As for Croft’s statement to his commanding officer, the judge decided it was admissible. It was not “tainted” by Croft’s thinking the cat was out of the bag, because it was made about ten hours after the statements to Luce, in a different place. As for the C.O.’s violation of regulations by bringing Croft in without his lawyer, the judge decided that the C.O. didn’t really know Croft had a lawyer; he had merely heard some talk to that effect.
Even as we sat in the courtroom haggling over motions, the defense case was being constructed by our investigators. Under military procedure, in contrast to the procedure at superior court, we had been provided not only with the names and addresses of all government witnesses but also with copies of statements they had given to the authorities. Our investigators interviewed all those witnesses and all the people that those people mentioned. We learned what all the witnesses’ testimony would be. And it almost doesn’t matter what they’re going to testify to, as long as you know what it is. All news is good news: Sales had said Croft was going to kill him? Fine—that’s a good reason for Sales to have been carrying a gun. Everybody knows Croft beat his wife? Great—we’ll have Croft “voluntarily” confess to that on the stand—it will show how honest he is. Facts are like atoms. Many different things can be constructed from the same facts.
As a matter of fact, some of what the witnesses had to say was splendid for our side. Investigator Bert Meyers brought back a gem of a signed statement from Staff Sergeant J. B. Jones, one of Croft’s co-workers who was also a friend of Sales’s. Jones recalled that, sometime back in September or October, Sales asked Jones to point out Croft to him.

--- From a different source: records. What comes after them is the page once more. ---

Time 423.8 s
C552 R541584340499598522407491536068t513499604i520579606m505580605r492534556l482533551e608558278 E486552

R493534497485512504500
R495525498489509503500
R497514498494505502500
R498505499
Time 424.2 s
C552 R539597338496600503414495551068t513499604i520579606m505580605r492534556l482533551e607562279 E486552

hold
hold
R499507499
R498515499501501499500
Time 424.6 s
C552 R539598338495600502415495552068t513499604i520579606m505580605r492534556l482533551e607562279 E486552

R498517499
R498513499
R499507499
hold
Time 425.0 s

“I asked him why he wanted to see Croft,” Jones said. “He said he just wanted to know who he was. I asked him, ‘What you doing, messing around with his wife or something?’ He just started smiling, chuckling. He said, ‘You know what happens if you don’t take care of your homework.’”

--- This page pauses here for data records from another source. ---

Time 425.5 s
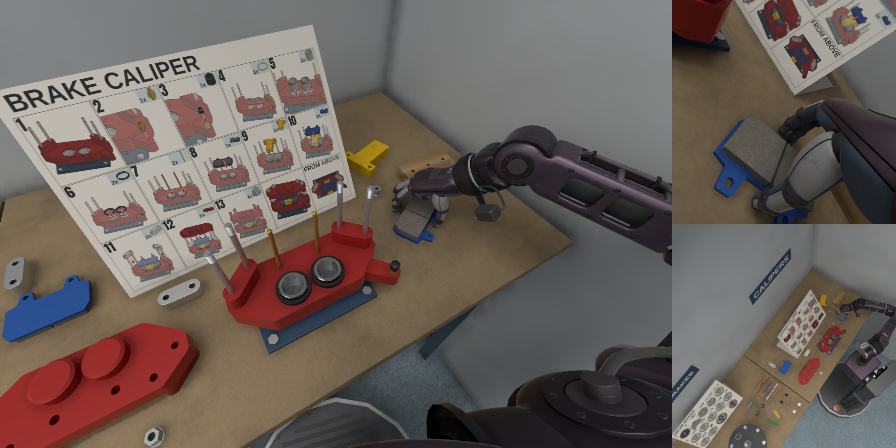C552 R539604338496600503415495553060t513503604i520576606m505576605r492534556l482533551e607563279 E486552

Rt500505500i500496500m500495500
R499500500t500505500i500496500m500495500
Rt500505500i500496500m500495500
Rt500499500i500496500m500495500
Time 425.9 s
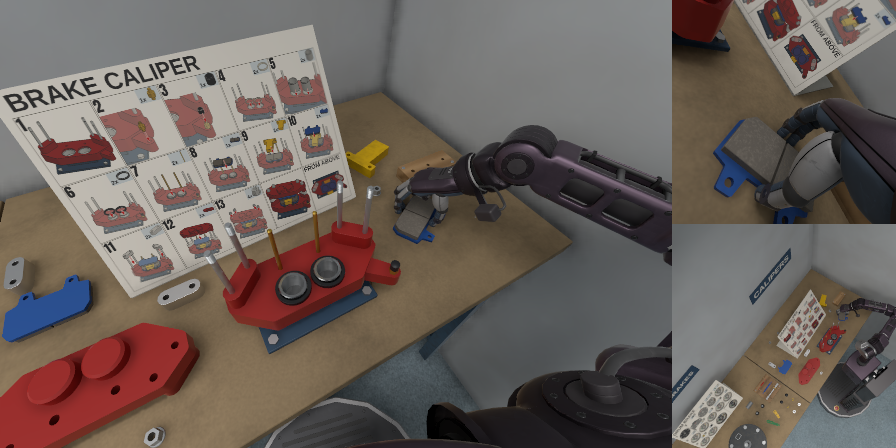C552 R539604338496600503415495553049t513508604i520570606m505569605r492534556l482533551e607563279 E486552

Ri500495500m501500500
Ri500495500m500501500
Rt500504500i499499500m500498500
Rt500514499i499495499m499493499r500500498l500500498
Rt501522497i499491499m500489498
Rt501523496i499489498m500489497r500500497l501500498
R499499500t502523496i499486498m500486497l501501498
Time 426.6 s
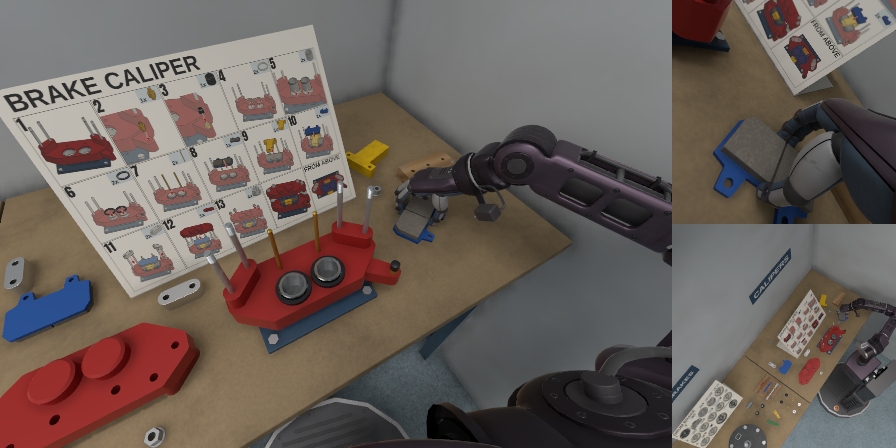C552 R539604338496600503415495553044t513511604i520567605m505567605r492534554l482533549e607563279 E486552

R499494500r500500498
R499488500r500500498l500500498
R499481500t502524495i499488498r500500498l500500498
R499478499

Nice guy, right? Sleazo. It got even better: “A couple of times after this incident, I mentioned this woman to Sales, and what her husband might do, and he said, ‘I ain’t worried about nothing. I keep my piece [gun] on me.’ Irwin Sales always bragged about his piece. He said he owned a .38 and a .357 Magnum.”
Jones’s testimony would support the defense theory that Sales died by his own gun. Equally important, the picture he’d paint of Sales would help make the jury want to believe it.
Meanwhile, investigator Amanda Perwin, a student intern from Wellesley College, was getting a million-dollar signed statement from Sales’s supervisor, Technical Sergeant Ken Yates. Perwin felt slightly queasy about the enterprise in which she was engaged, but she believed in hard work—that was the main thing—and she did her job well.
Yates was loath to speak ill of Sales in particular, or the dead in general, and had a profound aversion to involvement in legal proceedings or anything else that he could more readily imagine doing him harm than good. Yet Amanda got him to sign this:
Irwin Sales was a lady’s man. To be frank with you, he used women. He saw them as just a piece of ass, and he’d do anything to get inside their pants. He had a lot of girlfriends, and he told everybody about them, and he’d tell you all the details. He’d tell me about it, he’d tell you about it, he’d tell the guy in the hallway about it. I mean, the bad thing about it is that if he went to bed with you tonight, tomorrow morning, everybody would know about it.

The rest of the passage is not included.